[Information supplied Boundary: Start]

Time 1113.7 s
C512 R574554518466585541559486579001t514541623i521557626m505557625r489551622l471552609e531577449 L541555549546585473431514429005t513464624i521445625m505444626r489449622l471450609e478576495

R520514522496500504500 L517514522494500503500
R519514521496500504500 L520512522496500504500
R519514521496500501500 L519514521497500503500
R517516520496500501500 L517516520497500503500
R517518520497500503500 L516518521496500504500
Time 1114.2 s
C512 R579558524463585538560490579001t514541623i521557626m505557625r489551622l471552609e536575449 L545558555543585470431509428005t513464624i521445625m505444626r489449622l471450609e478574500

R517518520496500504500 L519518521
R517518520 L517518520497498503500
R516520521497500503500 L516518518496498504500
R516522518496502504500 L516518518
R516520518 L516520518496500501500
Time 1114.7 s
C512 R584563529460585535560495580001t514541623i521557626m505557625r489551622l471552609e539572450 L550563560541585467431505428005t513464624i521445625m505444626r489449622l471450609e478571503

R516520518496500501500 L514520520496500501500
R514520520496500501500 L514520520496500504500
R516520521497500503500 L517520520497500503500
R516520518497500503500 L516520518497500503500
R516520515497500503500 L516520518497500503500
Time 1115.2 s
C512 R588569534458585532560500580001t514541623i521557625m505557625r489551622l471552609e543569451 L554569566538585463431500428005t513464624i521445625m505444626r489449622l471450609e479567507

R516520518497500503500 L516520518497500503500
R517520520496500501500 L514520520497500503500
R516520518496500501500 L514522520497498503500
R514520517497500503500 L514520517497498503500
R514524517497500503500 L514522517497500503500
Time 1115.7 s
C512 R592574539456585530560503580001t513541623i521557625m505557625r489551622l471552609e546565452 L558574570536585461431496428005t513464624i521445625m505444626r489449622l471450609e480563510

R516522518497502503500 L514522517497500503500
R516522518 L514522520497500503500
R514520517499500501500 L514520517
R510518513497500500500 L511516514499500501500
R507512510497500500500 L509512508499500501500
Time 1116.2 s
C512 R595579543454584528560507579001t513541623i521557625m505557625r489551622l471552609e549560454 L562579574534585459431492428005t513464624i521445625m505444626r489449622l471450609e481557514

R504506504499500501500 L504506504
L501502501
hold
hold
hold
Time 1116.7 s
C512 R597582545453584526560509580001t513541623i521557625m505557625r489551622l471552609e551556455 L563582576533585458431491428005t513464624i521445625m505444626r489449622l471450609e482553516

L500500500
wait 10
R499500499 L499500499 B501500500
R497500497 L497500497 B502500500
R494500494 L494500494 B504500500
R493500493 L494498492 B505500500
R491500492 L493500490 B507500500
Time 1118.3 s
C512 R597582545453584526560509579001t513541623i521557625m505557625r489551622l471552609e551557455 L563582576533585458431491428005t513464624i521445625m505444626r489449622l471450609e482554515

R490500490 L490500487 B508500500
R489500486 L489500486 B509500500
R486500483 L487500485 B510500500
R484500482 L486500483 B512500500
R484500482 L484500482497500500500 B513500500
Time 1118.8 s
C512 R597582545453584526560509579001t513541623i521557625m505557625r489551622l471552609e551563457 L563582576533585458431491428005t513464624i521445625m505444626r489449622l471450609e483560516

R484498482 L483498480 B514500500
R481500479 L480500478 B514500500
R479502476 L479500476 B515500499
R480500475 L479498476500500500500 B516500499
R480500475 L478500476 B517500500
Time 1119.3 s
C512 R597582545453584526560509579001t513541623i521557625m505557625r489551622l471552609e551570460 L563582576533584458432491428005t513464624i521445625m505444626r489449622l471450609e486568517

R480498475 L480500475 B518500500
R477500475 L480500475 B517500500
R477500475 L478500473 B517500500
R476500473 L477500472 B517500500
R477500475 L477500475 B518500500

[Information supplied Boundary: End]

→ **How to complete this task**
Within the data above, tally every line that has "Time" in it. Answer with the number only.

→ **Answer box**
10